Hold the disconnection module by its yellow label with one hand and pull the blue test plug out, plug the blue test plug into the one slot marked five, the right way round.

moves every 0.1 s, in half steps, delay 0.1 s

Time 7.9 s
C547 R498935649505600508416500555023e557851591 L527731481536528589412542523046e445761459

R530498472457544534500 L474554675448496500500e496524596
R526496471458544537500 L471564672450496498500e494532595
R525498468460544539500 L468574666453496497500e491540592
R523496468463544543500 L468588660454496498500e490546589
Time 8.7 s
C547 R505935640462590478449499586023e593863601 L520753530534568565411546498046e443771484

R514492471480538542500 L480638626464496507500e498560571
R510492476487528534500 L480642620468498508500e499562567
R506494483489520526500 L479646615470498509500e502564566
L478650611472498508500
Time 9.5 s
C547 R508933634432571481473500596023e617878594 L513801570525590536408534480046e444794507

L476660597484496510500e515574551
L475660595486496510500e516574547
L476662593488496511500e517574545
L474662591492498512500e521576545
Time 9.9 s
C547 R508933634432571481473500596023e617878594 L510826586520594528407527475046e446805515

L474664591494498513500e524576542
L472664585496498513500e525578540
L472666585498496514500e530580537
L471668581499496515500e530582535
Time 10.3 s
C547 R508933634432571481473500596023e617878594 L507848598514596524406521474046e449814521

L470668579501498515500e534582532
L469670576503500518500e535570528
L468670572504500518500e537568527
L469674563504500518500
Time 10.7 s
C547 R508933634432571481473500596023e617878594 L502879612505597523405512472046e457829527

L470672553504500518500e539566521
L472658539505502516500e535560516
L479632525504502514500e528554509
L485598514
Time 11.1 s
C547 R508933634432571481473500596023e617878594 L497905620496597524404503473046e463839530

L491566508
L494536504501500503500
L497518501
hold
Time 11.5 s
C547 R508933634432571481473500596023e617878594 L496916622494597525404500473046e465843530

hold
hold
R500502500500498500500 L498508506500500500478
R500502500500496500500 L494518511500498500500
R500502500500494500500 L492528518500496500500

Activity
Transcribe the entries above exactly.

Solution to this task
Hold the disconnection module by its yellow label with one hand and pull the blue test plug out, plug the blue test plug into the one slot marked five, the right way round.

moves every 0.1 s, in half steps, delay 0.1 s

Time 7.9 s
C547 R498935649505600508416500555023e557851591 L527731481536528589412542523046e445761459

R530498472457544534500 L474554675448496500500e496524596
R526496471458544537500 L471564672450496498500e494532595
R525498468460544539500 L468574666453496497500e491540592
R523496468463544543500 L468588660454496498500e490546589
Time 8.7 s
C547 R505935640462590478449499586023e593863601 L520753530534568565411546498046e443771484

R514492471480538542500 L480638626464496507500e498560571
R510492476487528534500 L480642620468498508500e499562567
R506494483489520526500 L479646615470498509500e502564566
L478650611472498508500
Time 9.5 s
C547 R508933634432571481473500596023e617878594 L513801570525590536408534480046e444794507

L476660597484496510500e515574551
L475660595486496510500e516574547
L476662593488496511500e517574545
L474662591492498512500e521576545
Time 9.9 s
C547 R508933634432571481473500596023e617878594 L510826586520594528407527475046e446805515

L474664591494498513500e524576542
L472664585496498513500e525578540
L472666585498496514500e530580537
L471668581499496515500e530582535
Time 10.3 s
C547 R508933634432571481473500596023e617878594 L507848598514596524406521474046e449814521

L470668579501498515500e534582532
L469670576503500518500e535570528
L468670572504500518500e537568527
L469674563504500518500
Time 10.7 s
C547 R508933634432571481473500596023e617878594 L502879612505597523405512472046e457829527

L470672553504500518500e539566521
L472658539505502516500e535560516
L479632525504502514500e528554509
L485598514
Time 11.1 s
C547 R508933634432571481473500596023e617878594 L497905620496597524404503473046e463839530

L491566508
L494536504501500503500
L497518501
hold
Time 11.5 s
C547 R508933634432571481473500596023e617878594 L496916622494597525404500473046e465843530

hold
hold
R500502500500498500500 L498508506500500500478
R500502500500496500500 L494518511500498500500
R500502500500494500500 L492528518500496500500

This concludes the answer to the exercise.